Em face desse risco a LSV buscou conter a multiplicação de reclamações constitucionais em face de atos administrativos que violassem súmula vinculante estabelecendo um pressuposto, qual seja, o esgotamento das vias administrativas para só depois abrir a possibilidade de reclamação constitucional.

Muitos podem levantar a questão de que a vinculação dos enunciados sumulares e o estabelecimento de pressupostos para propositura de reclamação constitucional ferem o direito ao acesso ao Judiciário. Porém,

parece tal entendimento estar chocando-se frontalmente com a interpretação valida do que realmente significa acesso “ilimitado” ao Judiciário.

TAVARES (2007) tece relevantes considerações sobre essa questão:

“Neste ponto, é preciso reafirmar que acesso “ilimitado” ao Judiciário não pode ser confundido como acesso “ilimitado” ao STF enquanto Justiça Constitucional concentrada ou final. A idéia de acesso à Justiça Constitucional deve ser compreendida e proporcionada exclusivamente pelo modelo de controle difuso-concreto (cf. TAVARES, 2005ª: 409), não por uma ilimitada actio popularis direta ao STF. A capacidade operativa de um Tribunal Constitucional ou de uma Corte Suprema que desempenhe a função desse Tribunal em dado ordenamento (como o STF) deve partir da adoção da tese de “jurisdição constitucional como bem escasso” (WAHL, WIELAND, 1997: 12-35).

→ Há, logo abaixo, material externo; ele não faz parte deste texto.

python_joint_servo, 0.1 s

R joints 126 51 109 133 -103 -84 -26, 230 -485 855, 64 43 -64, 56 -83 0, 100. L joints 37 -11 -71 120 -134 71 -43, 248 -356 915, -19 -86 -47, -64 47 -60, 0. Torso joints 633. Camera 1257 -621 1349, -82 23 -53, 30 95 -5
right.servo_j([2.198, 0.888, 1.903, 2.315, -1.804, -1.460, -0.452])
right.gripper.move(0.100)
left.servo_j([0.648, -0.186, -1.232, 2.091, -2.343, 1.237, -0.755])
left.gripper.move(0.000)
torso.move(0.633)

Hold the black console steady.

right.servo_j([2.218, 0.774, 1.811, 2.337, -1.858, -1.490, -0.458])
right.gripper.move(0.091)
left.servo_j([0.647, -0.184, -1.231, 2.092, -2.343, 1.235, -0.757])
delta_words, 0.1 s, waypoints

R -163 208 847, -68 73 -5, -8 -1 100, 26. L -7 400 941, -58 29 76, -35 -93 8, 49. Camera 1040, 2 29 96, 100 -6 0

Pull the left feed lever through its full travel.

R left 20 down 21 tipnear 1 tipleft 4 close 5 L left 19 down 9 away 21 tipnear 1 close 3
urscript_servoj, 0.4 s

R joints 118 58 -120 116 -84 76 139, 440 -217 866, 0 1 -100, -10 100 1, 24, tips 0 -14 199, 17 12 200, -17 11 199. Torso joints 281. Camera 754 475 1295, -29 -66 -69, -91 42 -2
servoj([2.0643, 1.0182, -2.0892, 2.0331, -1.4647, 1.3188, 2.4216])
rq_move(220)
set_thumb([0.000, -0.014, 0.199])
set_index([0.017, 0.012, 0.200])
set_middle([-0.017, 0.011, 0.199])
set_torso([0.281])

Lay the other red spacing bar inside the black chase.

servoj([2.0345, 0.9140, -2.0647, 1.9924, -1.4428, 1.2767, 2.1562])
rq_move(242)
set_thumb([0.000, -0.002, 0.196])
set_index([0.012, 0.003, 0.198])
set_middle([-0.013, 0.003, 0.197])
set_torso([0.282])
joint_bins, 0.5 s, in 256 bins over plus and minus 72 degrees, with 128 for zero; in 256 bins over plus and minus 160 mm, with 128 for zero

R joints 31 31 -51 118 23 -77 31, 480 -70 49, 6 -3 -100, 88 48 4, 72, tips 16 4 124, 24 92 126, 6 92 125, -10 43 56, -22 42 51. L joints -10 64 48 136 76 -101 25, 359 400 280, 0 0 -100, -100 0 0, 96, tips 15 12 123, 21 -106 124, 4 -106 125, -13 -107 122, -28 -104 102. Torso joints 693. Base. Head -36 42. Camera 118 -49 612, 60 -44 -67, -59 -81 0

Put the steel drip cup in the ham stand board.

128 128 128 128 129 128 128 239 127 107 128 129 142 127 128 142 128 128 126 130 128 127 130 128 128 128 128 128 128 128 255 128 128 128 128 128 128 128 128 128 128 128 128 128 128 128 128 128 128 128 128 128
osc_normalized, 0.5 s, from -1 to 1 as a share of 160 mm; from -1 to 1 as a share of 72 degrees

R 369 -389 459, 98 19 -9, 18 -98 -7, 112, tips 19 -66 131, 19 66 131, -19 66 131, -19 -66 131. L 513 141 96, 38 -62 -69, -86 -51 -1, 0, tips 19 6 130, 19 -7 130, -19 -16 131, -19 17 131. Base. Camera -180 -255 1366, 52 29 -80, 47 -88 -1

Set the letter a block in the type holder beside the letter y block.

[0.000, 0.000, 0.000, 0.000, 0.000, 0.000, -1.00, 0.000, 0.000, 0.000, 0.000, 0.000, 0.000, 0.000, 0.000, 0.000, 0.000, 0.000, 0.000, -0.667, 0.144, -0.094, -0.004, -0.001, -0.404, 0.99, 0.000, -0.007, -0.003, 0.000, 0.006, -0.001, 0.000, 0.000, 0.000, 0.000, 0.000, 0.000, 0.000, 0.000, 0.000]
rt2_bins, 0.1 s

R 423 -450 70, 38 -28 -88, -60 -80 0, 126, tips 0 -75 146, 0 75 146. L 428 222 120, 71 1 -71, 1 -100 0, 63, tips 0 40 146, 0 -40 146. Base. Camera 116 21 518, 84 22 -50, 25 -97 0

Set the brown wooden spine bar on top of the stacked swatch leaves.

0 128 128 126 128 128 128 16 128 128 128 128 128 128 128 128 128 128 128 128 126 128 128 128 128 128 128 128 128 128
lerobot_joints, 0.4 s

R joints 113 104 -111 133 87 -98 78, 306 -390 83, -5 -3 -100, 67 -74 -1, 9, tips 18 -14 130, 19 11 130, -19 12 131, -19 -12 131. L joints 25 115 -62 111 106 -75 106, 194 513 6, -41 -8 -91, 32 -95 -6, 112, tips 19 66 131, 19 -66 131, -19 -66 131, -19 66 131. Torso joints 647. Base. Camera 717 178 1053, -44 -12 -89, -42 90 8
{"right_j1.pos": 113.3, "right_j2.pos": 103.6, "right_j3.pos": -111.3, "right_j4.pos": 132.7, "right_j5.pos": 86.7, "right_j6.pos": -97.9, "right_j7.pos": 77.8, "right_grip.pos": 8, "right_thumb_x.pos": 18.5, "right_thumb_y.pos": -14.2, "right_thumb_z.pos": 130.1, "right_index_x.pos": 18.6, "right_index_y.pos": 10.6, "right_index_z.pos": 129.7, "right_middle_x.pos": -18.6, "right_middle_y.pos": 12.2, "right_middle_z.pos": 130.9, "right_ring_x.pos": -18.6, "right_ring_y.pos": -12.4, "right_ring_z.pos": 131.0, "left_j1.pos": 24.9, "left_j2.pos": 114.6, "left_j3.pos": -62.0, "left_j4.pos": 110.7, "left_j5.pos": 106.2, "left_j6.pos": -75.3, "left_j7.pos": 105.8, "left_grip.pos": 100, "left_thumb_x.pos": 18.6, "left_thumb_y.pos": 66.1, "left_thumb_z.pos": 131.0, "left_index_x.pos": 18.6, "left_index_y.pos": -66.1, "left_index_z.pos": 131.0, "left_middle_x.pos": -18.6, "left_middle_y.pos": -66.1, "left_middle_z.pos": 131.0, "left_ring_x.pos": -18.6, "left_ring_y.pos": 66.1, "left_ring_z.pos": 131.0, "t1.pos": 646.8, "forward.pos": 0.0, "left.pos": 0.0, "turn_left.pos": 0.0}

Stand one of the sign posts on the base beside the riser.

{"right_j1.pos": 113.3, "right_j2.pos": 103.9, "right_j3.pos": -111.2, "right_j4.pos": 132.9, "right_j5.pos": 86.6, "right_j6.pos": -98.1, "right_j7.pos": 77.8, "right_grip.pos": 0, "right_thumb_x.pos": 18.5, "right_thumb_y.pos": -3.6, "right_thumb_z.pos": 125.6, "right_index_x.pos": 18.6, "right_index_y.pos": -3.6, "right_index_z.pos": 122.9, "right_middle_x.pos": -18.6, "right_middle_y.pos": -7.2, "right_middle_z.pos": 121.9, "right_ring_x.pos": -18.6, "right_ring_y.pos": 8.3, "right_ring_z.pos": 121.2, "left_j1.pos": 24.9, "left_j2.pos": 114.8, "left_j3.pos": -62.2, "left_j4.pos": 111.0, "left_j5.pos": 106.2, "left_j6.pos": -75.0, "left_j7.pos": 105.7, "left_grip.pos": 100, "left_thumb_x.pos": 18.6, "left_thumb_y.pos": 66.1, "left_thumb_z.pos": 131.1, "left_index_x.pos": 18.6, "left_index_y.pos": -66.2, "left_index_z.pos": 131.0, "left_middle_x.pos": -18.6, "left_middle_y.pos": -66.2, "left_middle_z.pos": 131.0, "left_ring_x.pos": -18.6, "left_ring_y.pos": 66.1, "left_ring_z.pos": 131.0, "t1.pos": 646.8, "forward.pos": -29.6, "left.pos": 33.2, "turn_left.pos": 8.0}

Assim, apresenta-se pertinente os apontamentos de TAVARES com os quais aqui se corrobora, vez que conter as reclamações constitucionais em face de ato administrativos foi medida adequada e legítima adotada pela LSV que teve seu fundamento de validade na Constituição Federal de 1988, tendo em vista que a massificação de tais instrumentos impugnatórios tornaria inócuo o mecanismo da súmula vinculante no que tange ao controle numérico de processos endereçados ao Supremo Tribunal Federal.